Resonon's hyperspectral imaging systems are used in agriculture research all over the world, enabling identification of weeds, monitoring of plant health, and evaluation of ripeness. Early detection of crop stress is a common application.
Examples of precision agriculture with hyperspectral imaging are:
Invasive Weed Mapping
A Resonon airborne hyperspectral imaging system was used to identify and locate an invasive weed infestation.
Hyperspectral Fluorescence in Grapevine
A Resonon Pika L hyperspectral imager was used to quantify chlorophyll and nitrogen in Cabernet Sauvignon grapevines.
Water Stress of Oilseed Rape Leaves (Brassica napus L.).
Hyperspectral Analysis of Stomatal Behavior of Wheat
Examples of environmental monitoring are:
Forest Fire Analysis
A Pika NIR camera was used to study the structure and temperatures of a wildfire burning in the Bridger Mountain Range approximately 3 miles from the Resonon facility. The fire burned over 11,000 acres and destroyed 28 homes, but thankfully, no one was injured.
Environmental Mapping with Robotic Teams
An autonomous robotic team was developed that can rapidly learn the characteristics of environments it has never seen before using a Pika XC2. This study describes the characterization of an aquatic environment over just a few minutes.
Phototrophic Microbial Communities
A group at the Max Planck Institute in Germany used a Resonon hyperspectral camera to non-invasively identify pigments in single cells and map the spatial organization of phototrophic groups in complex microbial communities.

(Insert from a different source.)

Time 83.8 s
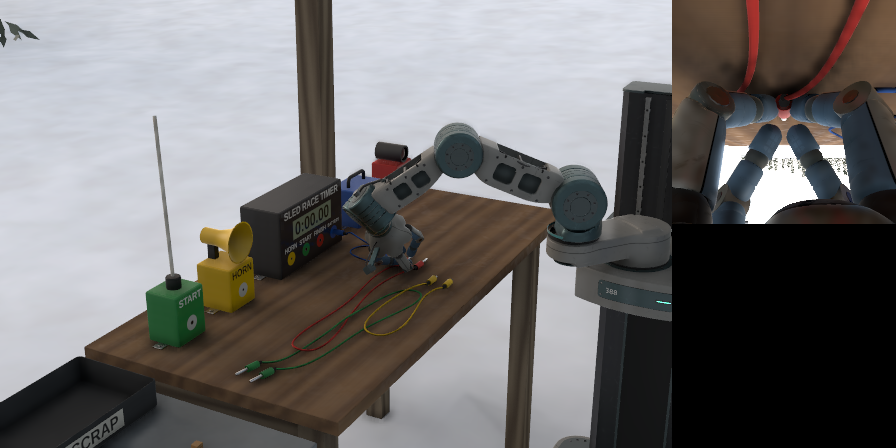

Resonon's hyperspectral imaging systems are used in food research and industry to identify defects, characterize product quality, and locate contaminants.
Examples of food analysis are:
A Resonon NIR-640 hyperspectral camera was used to scan apples, some of which were purposefully bruised pre-scanning. Resonon’s Spectronon software was used to classify the bruises. Peeling the skin shows the bruising, undetectable in the standard RGB image.
Hyperspectral imaging enables robotic sorting of nuts from shells and other foreign material, a job traditionally accomplished via manual sorting.
The image of walnuts shows the classification of the walnut meat (green) and shell (orange) components.
Hyperspectral machine vision detects small color differences more accurately and identifies different materials more reliably than conventional imaging. Resonon's system can be interfaced to robots, labeling devices, or used as feedback for sorting, grading, or process control.
Examples of machine vision are:
Hyperspectral infrared imagers can identify counterfeits, find defects, and eliminate prescription errors.
The image shows three types of white pills, indistinguishable by color to the human eye, but accurately classified via Resonon NIR-640 hyperspectral machine vision.